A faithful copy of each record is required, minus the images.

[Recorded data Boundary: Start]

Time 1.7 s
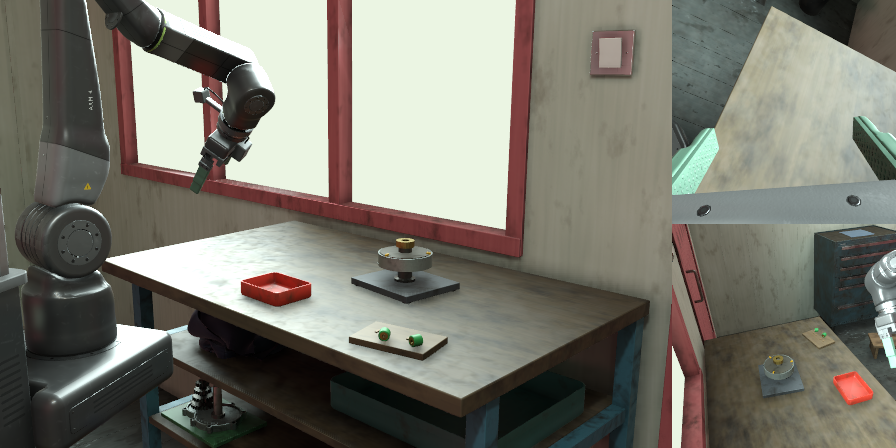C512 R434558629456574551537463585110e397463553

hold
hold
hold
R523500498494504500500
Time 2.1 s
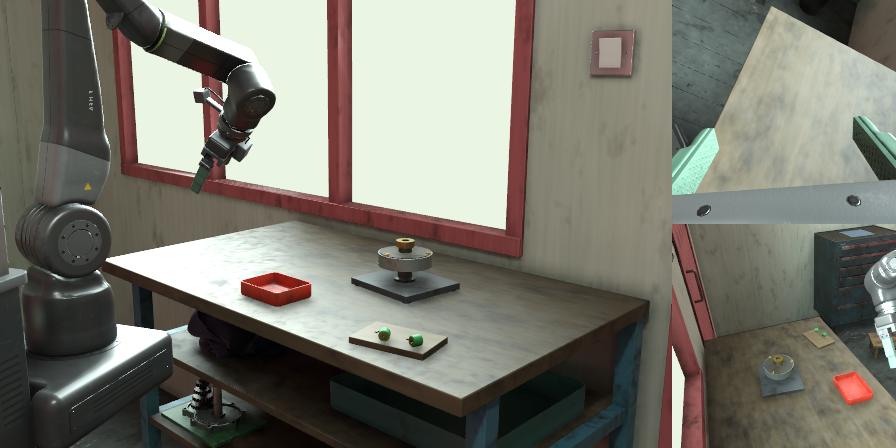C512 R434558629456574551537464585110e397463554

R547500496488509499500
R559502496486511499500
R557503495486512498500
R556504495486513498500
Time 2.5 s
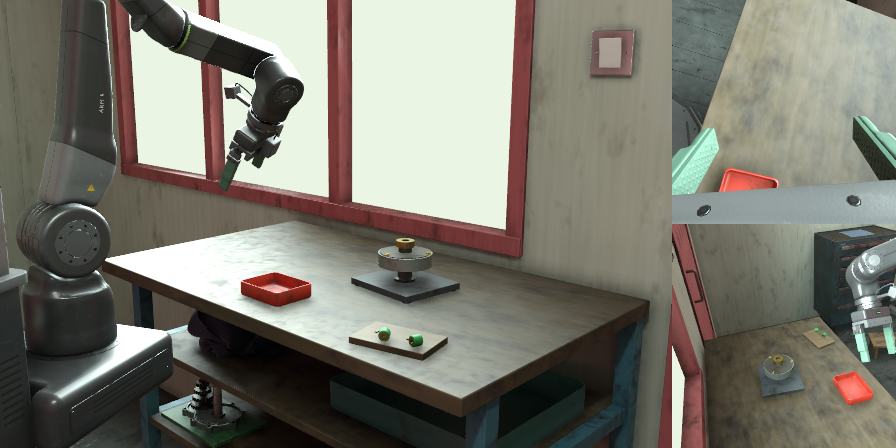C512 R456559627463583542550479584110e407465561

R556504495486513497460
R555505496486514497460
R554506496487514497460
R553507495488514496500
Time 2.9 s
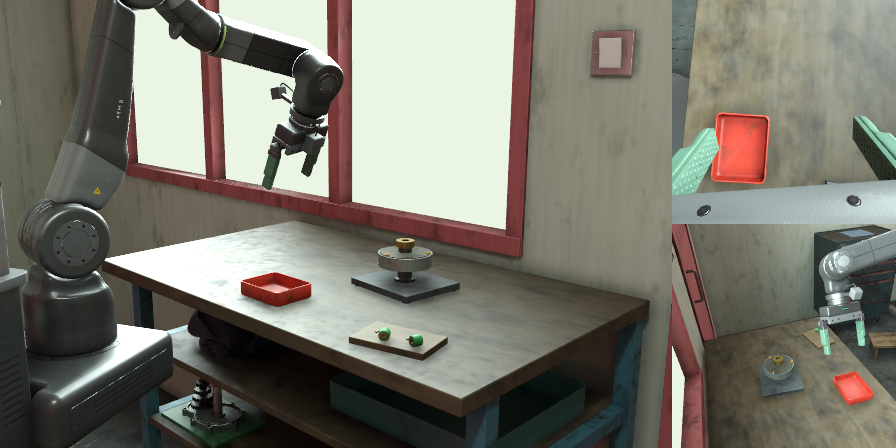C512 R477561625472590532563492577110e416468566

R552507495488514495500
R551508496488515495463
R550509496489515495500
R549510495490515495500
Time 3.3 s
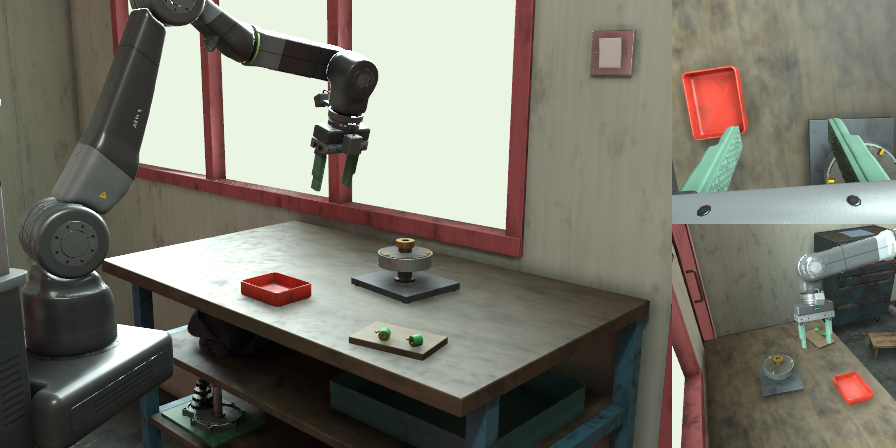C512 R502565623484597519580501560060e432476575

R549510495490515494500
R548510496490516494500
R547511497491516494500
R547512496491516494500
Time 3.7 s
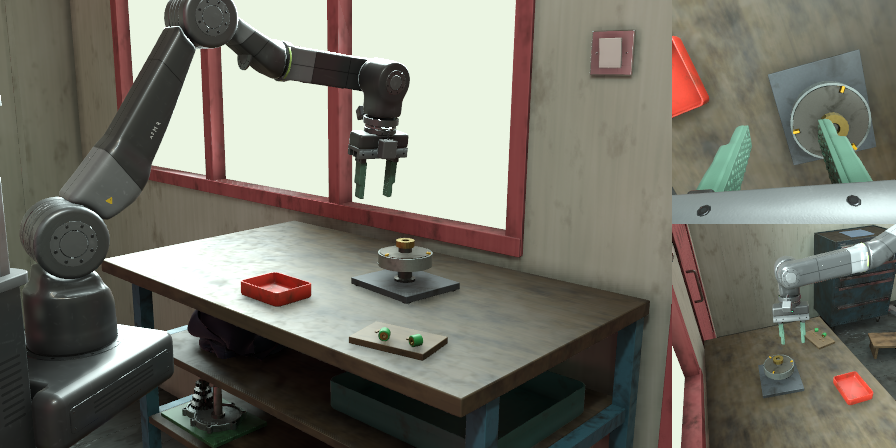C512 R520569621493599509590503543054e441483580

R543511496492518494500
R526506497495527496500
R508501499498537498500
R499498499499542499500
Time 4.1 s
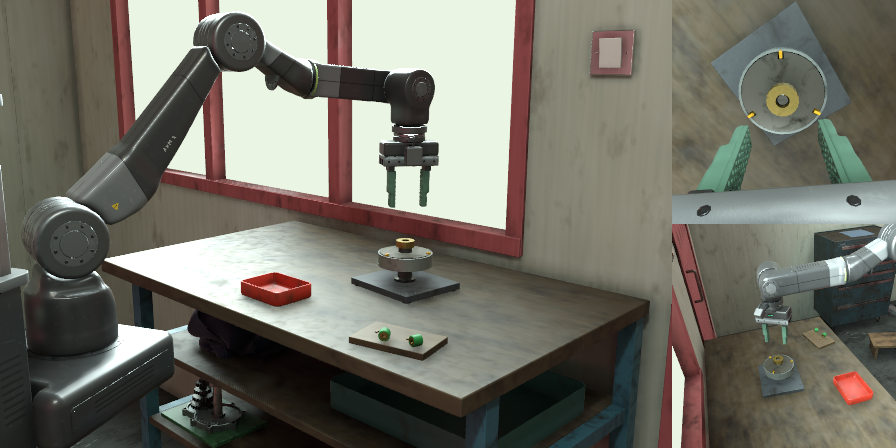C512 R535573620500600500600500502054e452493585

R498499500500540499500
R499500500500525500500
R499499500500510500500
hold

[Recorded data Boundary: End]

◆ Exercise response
Time 1.7 s
C512 R434558629456574551537463585110e397463553

hold
hold
hold
R523500498494504500500
Time 2.1 s
C512 R434558629456574551537464585110e397463554

R547500496488509499500
R559502496486511499500
R557503495486512498500
R556504495486513498500
Time 2.5 s
C512 R456559627463583542550479584110e407465561

R556504495486513497460
R555505496486514497460
R554506496487514497460
R553507495488514496500
Time 2.9 s
C512 R477561625472590532563492577110e416468566

R552507495488514495500
R551508496488515495463
R550509496489515495500
R549510495490515495500
Time 3.3 s
C512 R502565623484597519580501560060e432476575

R549510495490515494500
R548510496490516494500
R547511497491516494500
R547512496491516494500
Time 3.7 s
C512 R520569621493599509590503543054e441483580

R543511496492518494500
R526506497495527496500
R508501499498537498500
R499498499499542499500
Time 4.1 s
C512 R535573620500600500600500502054e452493585

R498499500500540499500
R499500500500525500500
R499499500500510500500
hold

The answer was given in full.